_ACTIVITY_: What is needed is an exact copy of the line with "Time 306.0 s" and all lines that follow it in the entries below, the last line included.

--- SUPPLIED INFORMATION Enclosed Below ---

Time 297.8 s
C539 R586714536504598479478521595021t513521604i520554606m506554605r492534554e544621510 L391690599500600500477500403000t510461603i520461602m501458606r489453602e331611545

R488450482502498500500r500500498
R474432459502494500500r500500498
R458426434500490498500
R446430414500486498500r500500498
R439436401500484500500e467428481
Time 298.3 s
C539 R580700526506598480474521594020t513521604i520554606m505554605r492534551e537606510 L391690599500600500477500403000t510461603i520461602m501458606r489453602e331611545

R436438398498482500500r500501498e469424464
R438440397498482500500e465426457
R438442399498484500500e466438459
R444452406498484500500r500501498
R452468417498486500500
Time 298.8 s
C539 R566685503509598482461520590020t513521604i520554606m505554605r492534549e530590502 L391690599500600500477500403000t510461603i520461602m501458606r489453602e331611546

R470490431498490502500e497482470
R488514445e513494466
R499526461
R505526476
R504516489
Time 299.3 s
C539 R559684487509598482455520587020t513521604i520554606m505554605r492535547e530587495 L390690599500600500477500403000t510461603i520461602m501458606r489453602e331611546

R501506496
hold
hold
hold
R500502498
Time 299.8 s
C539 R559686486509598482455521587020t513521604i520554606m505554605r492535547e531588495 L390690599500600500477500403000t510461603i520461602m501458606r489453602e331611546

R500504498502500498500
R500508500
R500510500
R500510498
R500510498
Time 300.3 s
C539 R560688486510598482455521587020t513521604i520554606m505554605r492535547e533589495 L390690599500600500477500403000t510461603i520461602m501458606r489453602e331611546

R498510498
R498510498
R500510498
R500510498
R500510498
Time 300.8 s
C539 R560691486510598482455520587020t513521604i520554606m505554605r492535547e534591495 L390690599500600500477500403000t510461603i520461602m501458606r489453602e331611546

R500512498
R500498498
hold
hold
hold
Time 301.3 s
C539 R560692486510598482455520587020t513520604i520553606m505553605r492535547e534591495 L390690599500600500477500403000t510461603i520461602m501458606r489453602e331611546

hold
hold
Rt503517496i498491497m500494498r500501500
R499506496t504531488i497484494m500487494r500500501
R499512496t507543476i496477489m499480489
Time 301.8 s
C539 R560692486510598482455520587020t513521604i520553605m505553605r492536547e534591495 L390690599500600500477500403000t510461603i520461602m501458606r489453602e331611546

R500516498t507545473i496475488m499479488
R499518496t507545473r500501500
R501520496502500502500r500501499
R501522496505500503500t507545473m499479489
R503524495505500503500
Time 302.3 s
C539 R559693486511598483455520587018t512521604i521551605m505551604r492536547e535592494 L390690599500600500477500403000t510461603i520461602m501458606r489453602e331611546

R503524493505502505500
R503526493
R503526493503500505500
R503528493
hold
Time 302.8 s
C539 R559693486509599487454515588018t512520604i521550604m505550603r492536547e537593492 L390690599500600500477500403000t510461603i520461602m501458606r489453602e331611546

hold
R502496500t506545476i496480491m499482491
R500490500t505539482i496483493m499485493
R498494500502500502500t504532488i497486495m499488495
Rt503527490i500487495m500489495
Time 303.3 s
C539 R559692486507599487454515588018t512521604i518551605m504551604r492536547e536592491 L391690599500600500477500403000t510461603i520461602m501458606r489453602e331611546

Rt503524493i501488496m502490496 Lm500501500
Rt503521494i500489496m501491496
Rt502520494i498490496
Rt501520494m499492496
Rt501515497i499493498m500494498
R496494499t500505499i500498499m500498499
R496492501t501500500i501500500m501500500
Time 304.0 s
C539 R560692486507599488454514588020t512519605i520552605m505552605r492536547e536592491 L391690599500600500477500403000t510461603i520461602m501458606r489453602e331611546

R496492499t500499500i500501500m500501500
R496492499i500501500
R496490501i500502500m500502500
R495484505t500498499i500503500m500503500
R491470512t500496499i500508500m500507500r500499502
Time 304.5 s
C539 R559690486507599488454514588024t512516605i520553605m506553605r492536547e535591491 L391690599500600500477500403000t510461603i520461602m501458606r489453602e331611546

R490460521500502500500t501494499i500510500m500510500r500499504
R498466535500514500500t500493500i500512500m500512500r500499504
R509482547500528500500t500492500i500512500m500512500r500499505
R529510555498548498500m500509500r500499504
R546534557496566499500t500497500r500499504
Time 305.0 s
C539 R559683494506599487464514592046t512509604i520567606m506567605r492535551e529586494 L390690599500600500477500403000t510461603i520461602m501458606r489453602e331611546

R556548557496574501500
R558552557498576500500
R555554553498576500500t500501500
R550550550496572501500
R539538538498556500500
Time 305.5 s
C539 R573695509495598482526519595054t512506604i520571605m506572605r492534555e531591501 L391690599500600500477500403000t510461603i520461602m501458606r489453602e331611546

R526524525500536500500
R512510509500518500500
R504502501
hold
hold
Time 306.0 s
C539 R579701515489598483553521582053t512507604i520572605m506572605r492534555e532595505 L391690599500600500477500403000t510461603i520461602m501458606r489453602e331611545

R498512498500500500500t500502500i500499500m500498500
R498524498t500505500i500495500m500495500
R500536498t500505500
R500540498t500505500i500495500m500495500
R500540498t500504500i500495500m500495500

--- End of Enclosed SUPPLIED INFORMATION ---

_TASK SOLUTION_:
Time 306.0 s
C539 R579701515489598483553521582053t512507604i520572605m506572605r492534555e532595505 L391690599500600500477500403000t510461603i520461602m501458606r489453602e331611545

R498512498500500500500t500502500i500499500m500498500
R498524498t500505500i500495500m500495500
R500536498t500505500
R500540498t500505500i500495500m500495500
R500540498t500504500i500495500m500495500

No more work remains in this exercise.